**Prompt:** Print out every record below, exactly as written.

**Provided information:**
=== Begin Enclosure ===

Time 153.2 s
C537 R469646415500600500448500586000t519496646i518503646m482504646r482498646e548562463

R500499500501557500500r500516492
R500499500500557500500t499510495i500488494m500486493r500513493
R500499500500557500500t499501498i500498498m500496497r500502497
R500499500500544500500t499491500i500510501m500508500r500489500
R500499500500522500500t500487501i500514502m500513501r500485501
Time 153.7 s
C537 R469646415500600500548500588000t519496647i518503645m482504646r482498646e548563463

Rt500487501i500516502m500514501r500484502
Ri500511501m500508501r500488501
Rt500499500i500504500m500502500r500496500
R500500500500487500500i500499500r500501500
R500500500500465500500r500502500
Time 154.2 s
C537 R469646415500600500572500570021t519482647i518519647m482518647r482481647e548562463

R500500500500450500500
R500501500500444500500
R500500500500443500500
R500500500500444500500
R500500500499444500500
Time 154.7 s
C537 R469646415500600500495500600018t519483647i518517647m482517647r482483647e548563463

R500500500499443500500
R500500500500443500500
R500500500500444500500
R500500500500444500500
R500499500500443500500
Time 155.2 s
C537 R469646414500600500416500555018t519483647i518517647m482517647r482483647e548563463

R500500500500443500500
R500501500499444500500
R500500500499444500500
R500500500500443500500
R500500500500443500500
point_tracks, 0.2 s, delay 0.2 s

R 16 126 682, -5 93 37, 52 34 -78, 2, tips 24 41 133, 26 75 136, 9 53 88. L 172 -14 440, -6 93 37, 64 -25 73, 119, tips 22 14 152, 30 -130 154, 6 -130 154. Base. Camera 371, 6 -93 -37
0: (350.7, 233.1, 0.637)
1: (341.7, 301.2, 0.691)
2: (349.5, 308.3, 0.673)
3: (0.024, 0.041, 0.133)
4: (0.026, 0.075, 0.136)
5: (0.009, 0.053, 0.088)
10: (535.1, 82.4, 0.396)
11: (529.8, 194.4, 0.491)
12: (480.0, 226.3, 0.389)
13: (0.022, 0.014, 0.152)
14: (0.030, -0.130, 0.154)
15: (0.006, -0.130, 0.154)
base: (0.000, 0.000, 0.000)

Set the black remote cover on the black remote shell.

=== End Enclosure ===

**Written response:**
Time 153.2 s
C537 R469646415500600500448500586000t519496646i518503646m482504646r482498646e548562463

R500499500501557500500r500516492
R500499500500557500500t499510495i500488494m500486493r500513493
R500499500500557500500t499501498i500498498m500496497r500502497
R500499500500544500500t499491500i500510501m500508500r500489500
R500499500500522500500t500487501i500514502m500513501r500485501
Time 153.7 s
C537 R469646415500600500548500588000t519496647i518503645m482504646r482498646e548563463

Rt500487501i500516502m500514501r500484502
Ri500511501m500508501r500488501
Rt500499500i500504500m500502500r500496500
R500500500500487500500i500499500r500501500
R500500500500465500500r500502500
Time 154.2 s
C537 R469646415500600500572500570021t519482647i518519647m482518647r482481647e548562463

R500500500500450500500
R500501500500444500500
R500500500500443500500
R500500500500444500500
R500500500499444500500
Time 154.7 s
C537 R469646415500600500495500600018t519483647i518517647m482517647r482483647e548563463

R500500500499443500500
R500500500500443500500
R500500500500444500500
R500500500500444500500
R500499500500443500500
Time 155.2 s
C537 R469646414500600500416500555018t519483647i518517647m482517647r482483647e548563463

R500500500500443500500
R500501500499444500500
R500500500499444500500
R500500500500443500500
R500500500500443500500
point_tracks, 0.2 s, delay 0.2 s

R 16 126 682, -5 93 37, 52 34 -78, 2, tips 24 41 133, 26 75 136, 9 53 88. L 172 -14 440, -6 93 37, 64 -25 73, 119, tips 22 14 152, 30 -130 154, 6 -130 154. Base. Camera 371, 6 -93 -37
0: (350.7, 233.1, 0.637)
1: (341.7, 301.2, 0.691)
2: (349.5, 308.3, 0.673)
3: (0.024, 0.041, 0.133)
4: (0.026, 0.075, 0.136)
5: (0.009, 0.053, 0.088)
10: (535.1, 82.4, 0.396)
11: (529.8, 194.4, 0.491)
12: (480.0, 226.3, 0.389)
13: (0.022, 0.014, 0.152)
14: (0.030, -0.130, 0.154)
15: (0.006, -0.130, 0.154)
base: (0.000, 0.000, 0.000)

Set the black remote cover on the black remote shell.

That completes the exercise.